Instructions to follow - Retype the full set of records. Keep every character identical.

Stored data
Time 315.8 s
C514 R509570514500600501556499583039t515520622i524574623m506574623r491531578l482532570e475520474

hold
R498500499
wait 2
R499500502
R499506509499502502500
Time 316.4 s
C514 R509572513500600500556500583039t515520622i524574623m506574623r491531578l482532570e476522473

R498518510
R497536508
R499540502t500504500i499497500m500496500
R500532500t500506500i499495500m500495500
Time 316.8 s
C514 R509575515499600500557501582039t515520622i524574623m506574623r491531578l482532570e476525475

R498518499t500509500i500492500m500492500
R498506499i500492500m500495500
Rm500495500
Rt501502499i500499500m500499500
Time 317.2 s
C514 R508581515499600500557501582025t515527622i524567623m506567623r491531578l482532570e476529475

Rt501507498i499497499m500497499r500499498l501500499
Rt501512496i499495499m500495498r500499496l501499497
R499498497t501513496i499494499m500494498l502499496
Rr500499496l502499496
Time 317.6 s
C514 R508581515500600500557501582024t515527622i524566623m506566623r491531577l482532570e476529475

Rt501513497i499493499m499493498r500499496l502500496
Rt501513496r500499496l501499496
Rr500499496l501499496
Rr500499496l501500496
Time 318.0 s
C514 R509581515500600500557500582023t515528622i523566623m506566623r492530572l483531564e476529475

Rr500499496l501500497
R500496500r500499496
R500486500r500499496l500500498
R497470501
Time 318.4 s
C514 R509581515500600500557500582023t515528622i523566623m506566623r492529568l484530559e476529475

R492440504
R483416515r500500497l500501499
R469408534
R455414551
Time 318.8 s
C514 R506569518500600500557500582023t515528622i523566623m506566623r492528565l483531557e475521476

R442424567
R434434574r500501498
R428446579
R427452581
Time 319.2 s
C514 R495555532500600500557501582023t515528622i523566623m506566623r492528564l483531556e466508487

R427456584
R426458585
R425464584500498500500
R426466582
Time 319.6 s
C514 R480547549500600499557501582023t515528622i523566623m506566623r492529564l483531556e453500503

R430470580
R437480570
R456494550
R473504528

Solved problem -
Time 315.8 s
C514 R509570514500600501556499583039t515520622i524574623m506574623r491531578l482532570e475520474

hold
R498500499
wait 2
R499500502
R499506509499502502500
Time 316.4 s
C514 R509572513500600500556500583039t515520622i524574623m506574623r491531578l482532570e476522473

R498518510
R497536508
R499540502t500504500i499497500m500496500
R500532500t500506500i499495500m500495500
Time 316.8 s
C514 R509575515499600500557501582039t515520622i524574623m506574623r491531578l482532570e476525475

R498518499t500509500i500492500m500492500
R498506499i500492500m500495500
Rm500495500
Rt501502499i500499500m500499500
Time 317.2 s
C514 R508581515499600500557501582025t515527622i524567623m506567623r491531578l482532570e476529475

Rt501507498i499497499m500497499r500499498l501500499
Rt501512496i499495499m500495498r500499496l501499497
R499498497t501513496i499494499m500494498l502499496
Rr500499496l502499496
Time 317.6 s
C514 R508581515500600500557501582024t515527622i524566623m506566623r491531577l482532570e476529475

Rt501513497i499493499m499493498r500499496l502500496
Rt501513496r500499496l501499496
Rr500499496l501499496
Rr500499496l501500496
Time 318.0 s
C514 R509581515500600500557500582023t515528622i523566623m506566623r492530572l483531564e476529475

Rr500499496l501500497
R500496500r500499496
R500486500r500499496l500500498
R497470501
Time 318.4 s
C514 R509581515500600500557500582023t515528622i523566623m506566623r492529568l484530559e476529475

R492440504
R483416515r500500497l500501499
R469408534
R455414551
Time 318.8 s
C514 R506569518500600500557500582023t515528622i523566623m506566623r492528565l483531557e475521476

R442424567
R434434574r500501498
R428446579
R427452581
Time 319.2 s
C514 R495555532500600500557501582023t515528622i523566623m506566623r492528564l483531556e466508487

R427456584
R426458585
R425464584500498500500
R426466582
Time 319.6 s
C514 R480547549500600499557501582023t515528622i523566623m506566623r492529564l483531556e453500503

R430470580
R437480570
R456494550
R473504528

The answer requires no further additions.